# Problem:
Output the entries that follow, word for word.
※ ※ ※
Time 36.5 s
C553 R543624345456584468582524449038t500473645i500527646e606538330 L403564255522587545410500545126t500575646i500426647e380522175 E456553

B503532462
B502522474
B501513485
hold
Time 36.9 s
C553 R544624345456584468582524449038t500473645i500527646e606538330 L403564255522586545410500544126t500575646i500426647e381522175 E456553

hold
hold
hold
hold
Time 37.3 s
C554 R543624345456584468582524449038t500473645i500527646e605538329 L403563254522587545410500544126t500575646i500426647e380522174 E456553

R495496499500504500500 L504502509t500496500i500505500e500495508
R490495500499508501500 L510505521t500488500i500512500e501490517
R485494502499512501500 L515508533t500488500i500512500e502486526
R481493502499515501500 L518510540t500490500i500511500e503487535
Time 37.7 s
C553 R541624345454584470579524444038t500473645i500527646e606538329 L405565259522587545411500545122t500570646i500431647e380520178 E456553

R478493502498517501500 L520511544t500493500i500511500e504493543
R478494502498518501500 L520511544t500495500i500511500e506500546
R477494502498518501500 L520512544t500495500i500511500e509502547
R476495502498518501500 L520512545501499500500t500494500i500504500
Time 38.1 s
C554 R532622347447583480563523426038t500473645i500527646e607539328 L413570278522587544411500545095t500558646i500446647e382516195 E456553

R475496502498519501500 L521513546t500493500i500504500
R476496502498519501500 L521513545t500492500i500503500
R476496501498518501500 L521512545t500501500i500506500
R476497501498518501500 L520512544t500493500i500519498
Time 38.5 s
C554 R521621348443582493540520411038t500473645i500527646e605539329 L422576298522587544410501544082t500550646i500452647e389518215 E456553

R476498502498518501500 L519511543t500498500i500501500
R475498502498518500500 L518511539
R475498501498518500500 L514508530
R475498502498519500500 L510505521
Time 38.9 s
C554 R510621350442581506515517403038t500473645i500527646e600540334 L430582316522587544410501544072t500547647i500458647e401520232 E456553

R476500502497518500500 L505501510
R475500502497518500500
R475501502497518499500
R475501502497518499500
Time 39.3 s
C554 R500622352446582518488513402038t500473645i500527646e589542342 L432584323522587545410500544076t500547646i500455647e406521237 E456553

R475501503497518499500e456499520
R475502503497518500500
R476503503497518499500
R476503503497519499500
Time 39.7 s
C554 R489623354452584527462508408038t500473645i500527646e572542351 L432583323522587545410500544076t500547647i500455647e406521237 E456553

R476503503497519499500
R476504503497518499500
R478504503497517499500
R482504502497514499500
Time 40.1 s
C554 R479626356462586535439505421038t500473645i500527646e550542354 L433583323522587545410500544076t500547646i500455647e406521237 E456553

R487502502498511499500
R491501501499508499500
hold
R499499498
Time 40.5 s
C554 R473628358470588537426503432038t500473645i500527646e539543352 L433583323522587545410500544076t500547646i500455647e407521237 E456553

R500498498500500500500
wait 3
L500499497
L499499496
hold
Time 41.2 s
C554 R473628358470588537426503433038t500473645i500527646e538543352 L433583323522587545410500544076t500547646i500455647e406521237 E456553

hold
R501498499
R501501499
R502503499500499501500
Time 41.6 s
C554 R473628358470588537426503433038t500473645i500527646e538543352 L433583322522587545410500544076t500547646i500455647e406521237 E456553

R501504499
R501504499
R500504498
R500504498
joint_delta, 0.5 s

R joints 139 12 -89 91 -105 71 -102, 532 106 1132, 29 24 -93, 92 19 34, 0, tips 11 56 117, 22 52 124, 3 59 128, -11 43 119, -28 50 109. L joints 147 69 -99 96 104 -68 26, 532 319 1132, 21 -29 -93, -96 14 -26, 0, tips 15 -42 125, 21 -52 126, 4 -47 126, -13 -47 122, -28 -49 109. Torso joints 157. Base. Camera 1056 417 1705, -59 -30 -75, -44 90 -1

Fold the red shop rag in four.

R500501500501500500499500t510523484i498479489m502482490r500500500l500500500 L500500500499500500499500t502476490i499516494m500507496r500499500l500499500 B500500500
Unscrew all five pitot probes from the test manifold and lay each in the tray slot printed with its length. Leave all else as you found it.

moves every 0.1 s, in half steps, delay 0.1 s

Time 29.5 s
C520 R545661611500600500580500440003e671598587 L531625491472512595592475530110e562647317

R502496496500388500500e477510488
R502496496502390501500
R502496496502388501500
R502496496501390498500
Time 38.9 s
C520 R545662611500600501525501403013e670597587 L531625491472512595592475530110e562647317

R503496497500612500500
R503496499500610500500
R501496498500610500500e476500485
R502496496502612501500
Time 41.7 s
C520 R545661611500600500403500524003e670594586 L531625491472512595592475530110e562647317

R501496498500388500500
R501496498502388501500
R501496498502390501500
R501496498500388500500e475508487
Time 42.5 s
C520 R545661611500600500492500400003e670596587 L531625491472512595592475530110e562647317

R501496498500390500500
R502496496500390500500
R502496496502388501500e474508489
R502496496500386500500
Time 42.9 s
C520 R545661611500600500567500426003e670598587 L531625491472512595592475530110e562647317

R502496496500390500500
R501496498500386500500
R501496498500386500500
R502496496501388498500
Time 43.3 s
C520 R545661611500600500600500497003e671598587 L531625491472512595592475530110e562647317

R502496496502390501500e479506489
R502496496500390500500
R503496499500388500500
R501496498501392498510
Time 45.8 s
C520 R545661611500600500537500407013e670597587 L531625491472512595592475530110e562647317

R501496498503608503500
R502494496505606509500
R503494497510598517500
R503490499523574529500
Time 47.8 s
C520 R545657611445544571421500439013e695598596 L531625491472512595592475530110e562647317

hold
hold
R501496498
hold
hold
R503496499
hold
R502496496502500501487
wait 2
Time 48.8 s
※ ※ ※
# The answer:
Time 36.5 s
C553 R543624345456584468582524449038t500473645i500527646e606538330 L403564255522587545410500545126t500575646i500426647e380522175 E456553

B503532462
B502522474
B501513485
hold
Time 36.9 s
C553 R544624345456584468582524449038t500473645i500527646e606538330 L403564255522586545410500544126t500575646i500426647e381522175 E456553

hold
hold
hold
hold
Time 37.3 s
C554 R543624345456584468582524449038t500473645i500527646e605538329 L403563254522587545410500544126t500575646i500426647e380522174 E456553

R495496499500504500500 L504502509t500496500i500505500e500495508
R490495500499508501500 L510505521t500488500i500512500e501490517
R485494502499512501500 L515508533t500488500i500512500e502486526
R481493502499515501500 L518510540t500490500i500511500e503487535
Time 37.7 s
C553 R541624345454584470579524444038t500473645i500527646e606538329 L405565259522587545411500545122t500570646i500431647e380520178 E456553

R478493502498517501500 L520511544t500493500i500511500e504493543
R478494502498518501500 L520511544t500495500i500511500e506500546
R477494502498518501500 L520512544t500495500i500511500e509502547
R476495502498518501500 L520512545501499500500t500494500i500504500
Time 38.1 s
C554 R532622347447583480563523426038t500473645i500527646e607539328 L413570278522587544411500545095t500558646i500446647e382516195 E456553

R475496502498519501500 L521513546t500493500i500504500
R476496502498519501500 L521513545t500492500i500503500
R476496501498518501500 L521512545t500501500i500506500
R476497501498518501500 L520512544t500493500i500519498
Time 38.5 s
C554 R521621348443582493540520411038t500473645i500527646e605539329 L422576298522587544410501544082t500550646i500452647e389518215 E456553

R476498502498518501500 L519511543t500498500i500501500
R475498502498518500500 L518511539
R475498501498518500500 L514508530
R475498502498519500500 L510505521
Time 38.9 s
C554 R510621350442581506515517403038t500473645i500527646e600540334 L430582316522587544410501544072t500547647i500458647e401520232 E456553

R476500502497518500500 L505501510
R475500502497518500500
R475501502497518499500
R475501502497518499500
Time 39.3 s
C554 R500622352446582518488513402038t500473645i500527646e589542342 L432584323522587545410500544076t500547646i500455647e406521237 E456553

R475501503497518499500e456499520
R475502503497518500500
R476503503497518499500
R476503503497519499500
Time 39.7 s
C554 R489623354452584527462508408038t500473645i500527646e572542351 L432583323522587545410500544076t500547647i500455647e406521237 E456553

R476503503497519499500
R476504503497518499500
R478504503497517499500
R482504502497514499500
Time 40.1 s
C554 R479626356462586535439505421038t500473645i500527646e550542354 L433583323522587545410500544076t500547646i500455647e406521237 E456553

R487502502498511499500
R491501501499508499500
hold
R499499498
Time 40.5 s
C554 R473628358470588537426503432038t500473645i500527646e539543352 L433583323522587545410500544076t500547646i500455647e407521237 E456553

R500498498500500500500
wait 3
L500499497
L499499496
hold
Time 41.2 s
C554 R473628358470588537426503433038t500473645i500527646e538543352 L433583323522587545410500544076t500547646i500455647e406521237 E456553

hold
R501498499
R501501499
R502503499500499501500
Time 41.6 s
C554 R473628358470588537426503433038t500473645i500527646e538543352 L433583322522587545410500544076t500547646i500455647e406521237 E456553

R501504499
R501504499
R500504498
R500504498
joint_delta, 0.5 s

R joints 139 12 -89 91 -105 71 -102, 532 106 1132, 29 24 -93, 92 19 34, 0, tips 11 56 117, 22 52 124, 3 59 128, -11 43 119, -28 50 109. L joints 147 69 -99 96 104 -68 26, 532 319 1132, 21 -29 -93, -96 14 -26, 0, tips 15 -42 125, 21 -52 126, 4 -47 126, -13 -47 122, -28 -49 109. Torso joints 157. Base. Camera 1056 417 1705, -59 -30 -75, -44 90 -1

Fold the red shop rag in four.

R500501500501500500499500t510523484i498479489m502482490r500500500l500500500 L500500500499500500499500t502476490i499516494m500507496r500499500l500499500 B500500500
Unscrew all five pitot probes from the test manifold and lay each in the tray slot printed with its length. Leave all else as you found it.

moves every 0.1 s, in half steps, delay 0.1 s

Time 29.5 s
C520 R545661611500600500580500440003e671598587 L531625491472512595592475530110e562647317

R502496496500388500500e477510488
R502496496502390501500
R502496496502388501500
R502496496501390498500
Time 38.9 s
C520 R545662611500600501525501403013e670597587 L531625491472512595592475530110e562647317

R503496497500612500500
R503496499500610500500
R501496498500610500500e476500485
R502496496502612501500
Time 41.7 s
C520 R545661611500600500403500524003e670594586 L531625491472512595592475530110e562647317

R501496498500388500500
R501496498502388501500
R501496498502390501500
R501496498500388500500e475508487
Time 42.5 s
C520 R545661611500600500492500400003e670596587 L531625491472512595592475530110e562647317

R501496498500390500500
R502496496500390500500
R502496496502388501500e474508489
R502496496500386500500
Time 42.9 s
C520 R545661611500600500567500426003e670598587 L531625491472512595592475530110e562647317

R502496496500390500500
R501496498500386500500
R501496498500386500500
R502496496501388498500
Time 43.3 s
C520 R545661611500600500600500497003e671598587 L531625491472512595592475530110e562647317

R502496496502390501500e479506489
R502496496500390500500
R503496499500388500500
R501496498501392498510
Time 45.8 s
C520 R545661611500600500537500407013e670597587 L531625491472512595592475530110e562647317

R501496498503608503500
R502494496505606509500
R503494497510598517500
R503490499523574529500
Time 47.8 s
C520 R545657611445544571421500439013e695598596 L531625491472512595592475530110e562647317

hold
hold
R501496498
hold
hold
R503496499
hold
R502496496502500501487
wait 2
Time 48.8 s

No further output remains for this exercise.